The game makes you care about your character, and while there is no player elimination, when your Captain is killed it really feels miserable. Every battle is a risk, even if you’ve got an overwhelmingly strong ship, if you don’t play well, and the choices you make during combat are viscerally tense. There will be a lot of cursing, piratey talk, and of course, some good drinking while playing this game. It’s simply a fun adventure game that, surprisingly, leaves you wanting more when the game ends prematurely. In one instance, we wanted to extend the game to 15 glory points just because we were all getting some good ships, good upgrades, and it felt really crappy to have to end the game.

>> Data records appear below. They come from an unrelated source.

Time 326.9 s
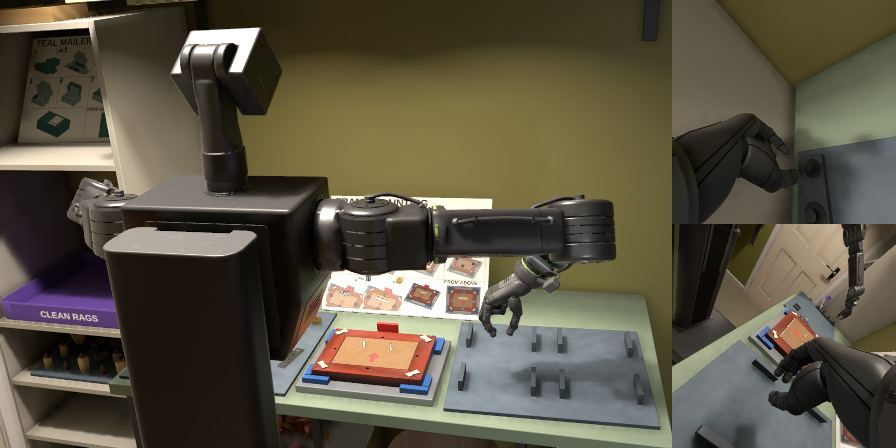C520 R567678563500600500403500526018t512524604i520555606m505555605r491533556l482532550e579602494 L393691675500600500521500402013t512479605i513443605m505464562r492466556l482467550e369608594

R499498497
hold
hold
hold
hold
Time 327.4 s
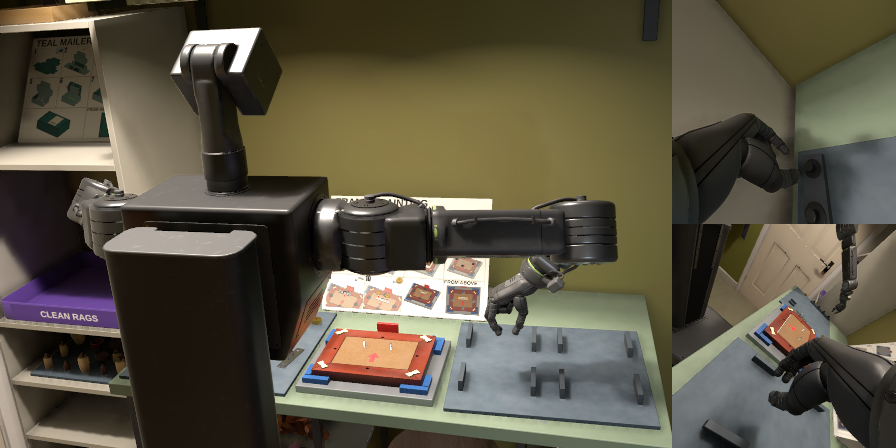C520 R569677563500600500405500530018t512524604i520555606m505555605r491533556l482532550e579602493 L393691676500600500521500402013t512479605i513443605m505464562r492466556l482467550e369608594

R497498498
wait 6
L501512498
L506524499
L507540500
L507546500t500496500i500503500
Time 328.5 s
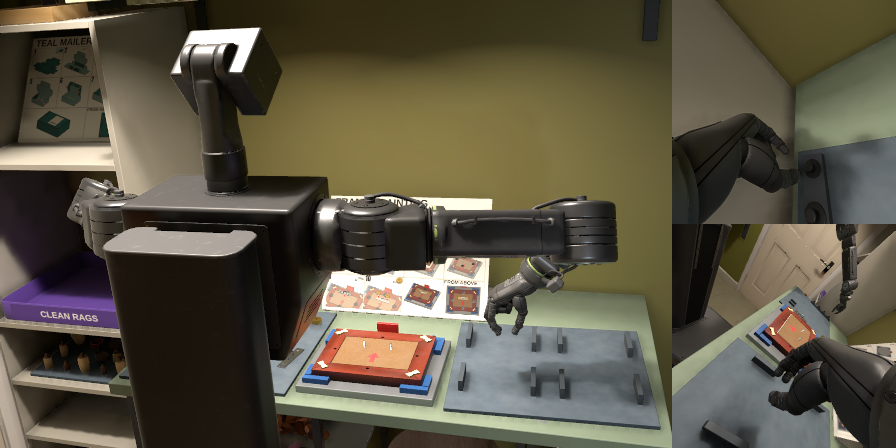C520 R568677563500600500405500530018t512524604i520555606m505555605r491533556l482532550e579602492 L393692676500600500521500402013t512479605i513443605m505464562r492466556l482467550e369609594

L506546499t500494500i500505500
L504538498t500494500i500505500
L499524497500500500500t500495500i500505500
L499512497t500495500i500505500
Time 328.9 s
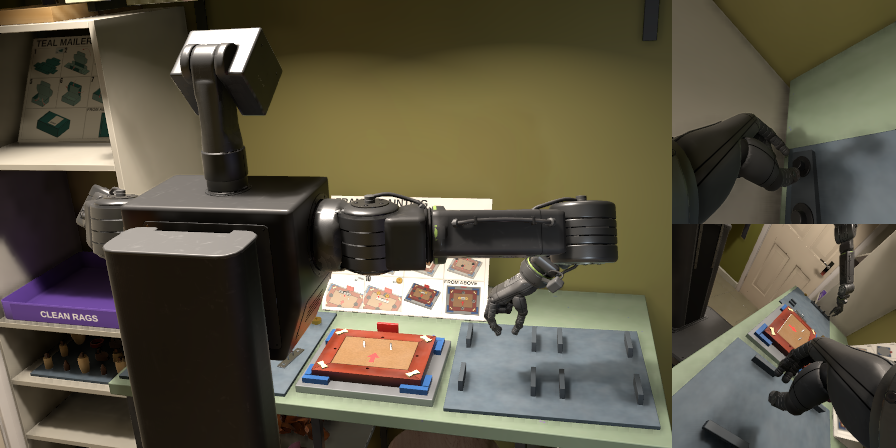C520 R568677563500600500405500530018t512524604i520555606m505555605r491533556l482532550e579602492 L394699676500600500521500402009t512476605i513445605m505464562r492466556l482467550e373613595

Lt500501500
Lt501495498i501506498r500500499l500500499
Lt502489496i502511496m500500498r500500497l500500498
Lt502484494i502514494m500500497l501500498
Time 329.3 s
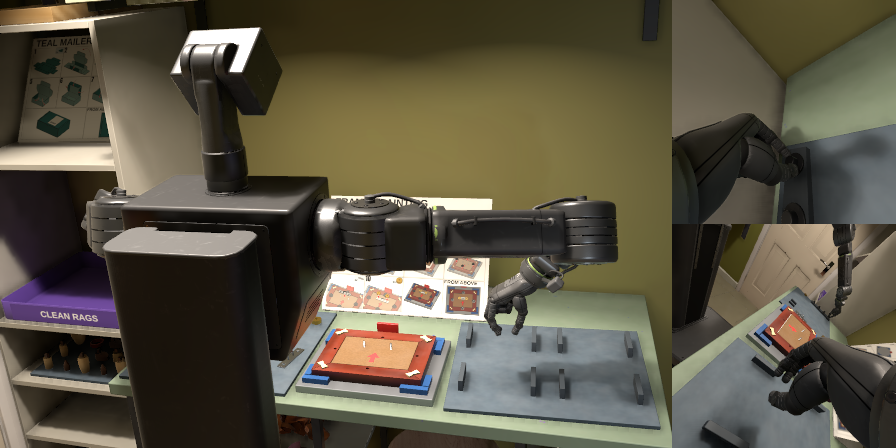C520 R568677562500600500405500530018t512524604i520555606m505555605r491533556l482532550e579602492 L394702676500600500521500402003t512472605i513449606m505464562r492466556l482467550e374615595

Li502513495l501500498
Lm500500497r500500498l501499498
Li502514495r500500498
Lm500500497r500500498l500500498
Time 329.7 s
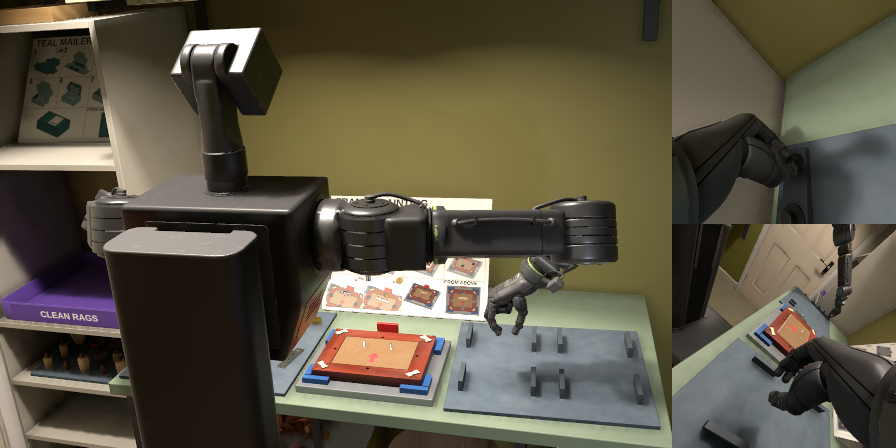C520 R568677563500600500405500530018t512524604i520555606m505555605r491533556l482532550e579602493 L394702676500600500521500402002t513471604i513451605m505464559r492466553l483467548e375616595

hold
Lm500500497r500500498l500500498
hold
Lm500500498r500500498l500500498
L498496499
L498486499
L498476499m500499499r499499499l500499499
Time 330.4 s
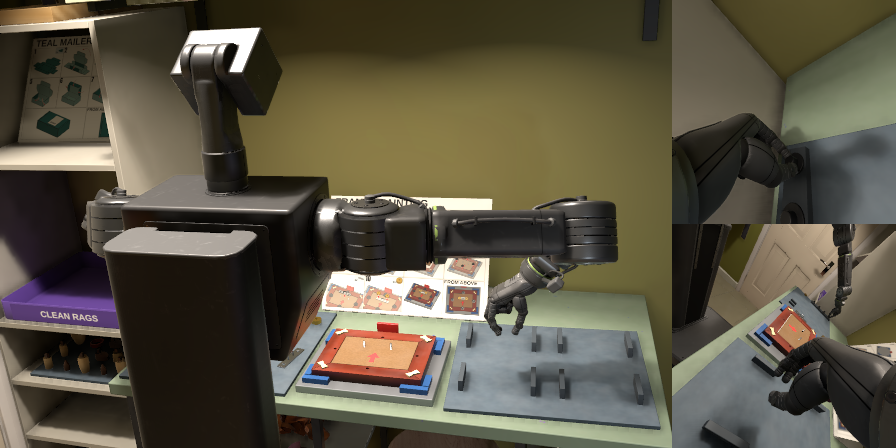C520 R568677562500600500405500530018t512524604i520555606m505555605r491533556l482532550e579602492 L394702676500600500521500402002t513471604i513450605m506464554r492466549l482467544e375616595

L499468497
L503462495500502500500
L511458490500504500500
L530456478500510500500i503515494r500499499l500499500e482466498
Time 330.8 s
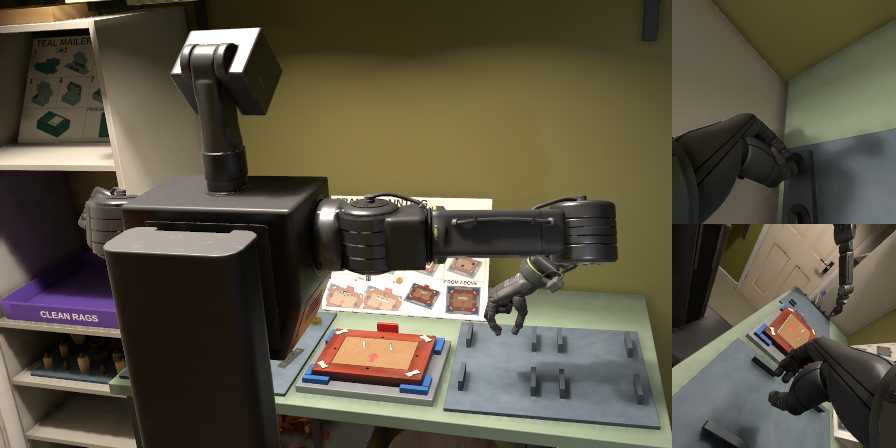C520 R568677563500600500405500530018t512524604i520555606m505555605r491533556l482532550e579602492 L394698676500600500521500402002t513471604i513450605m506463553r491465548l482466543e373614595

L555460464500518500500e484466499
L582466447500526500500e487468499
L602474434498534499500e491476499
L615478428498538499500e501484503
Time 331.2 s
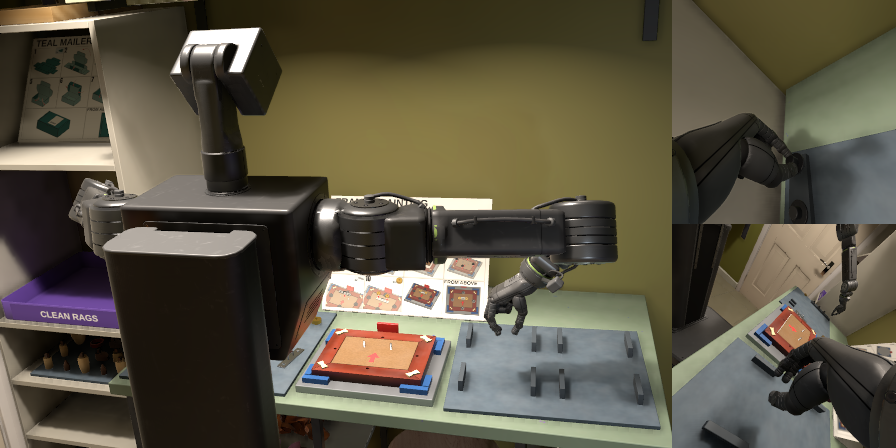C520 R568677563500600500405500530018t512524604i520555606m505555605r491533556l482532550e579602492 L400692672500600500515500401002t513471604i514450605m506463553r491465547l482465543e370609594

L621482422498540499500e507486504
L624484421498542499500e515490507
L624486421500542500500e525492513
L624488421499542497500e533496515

Since I’m near the end of the article, I think I should talk about death. Dying in this game sucks on an epic level. When you lose all of your crew in Crew Combat, or if you are sunk by another ship, your Captain is dead. There are no Clerics to resurrect, no Surge Tokens, nothing. You’re gone. You can also retire your Captain while in port, if your ship is beat up and you don’t have the cash to repair it. In both cases, you essentially start from scratch with a new ship, a new Captain, and while you get to keep your glory points and stashed gold, that’s all you get to keep. So, mind the enemies and keep your powder dry.
Why I Don’t Hate Pirates Anymore:
– The art is brilliant, engaging, and really thematic
– Gameplay is brisk, with minimal downtime between turns, even with AP-prone players
– The bits are top-notch, and the little skull dice are cool as hell
– This game captures the feel of the colonial-era Caribbean like no other
– Tremendous replay value is in the box due to all the options and randomness
Why This Game May Have A Place In Davy Jones’ Locker:
– The sea zones are too small to have mission cards blocking the text
– Both NPC/player and Merchant Combat can be perplexing the first few times you play
I really want to emphasize that this is truly one of the neatest adventure games that I’ve ever played. It’s got all the elements that I, as a gamer, love: fighting, real death with real consequences, and a ton of dice. The constant skill checking reminds me a bit of Arkham Horror, which is also another one of my favorites, so I was quite at home playing this. The rulebook is quite easily readable in a longer session on the can, and you will need to refer to the book maybe five times on your initial play, and after that it seems as if you’d known the game for years. It’s just a brilliant, fun game, and I cannot recommend it to you highly enough.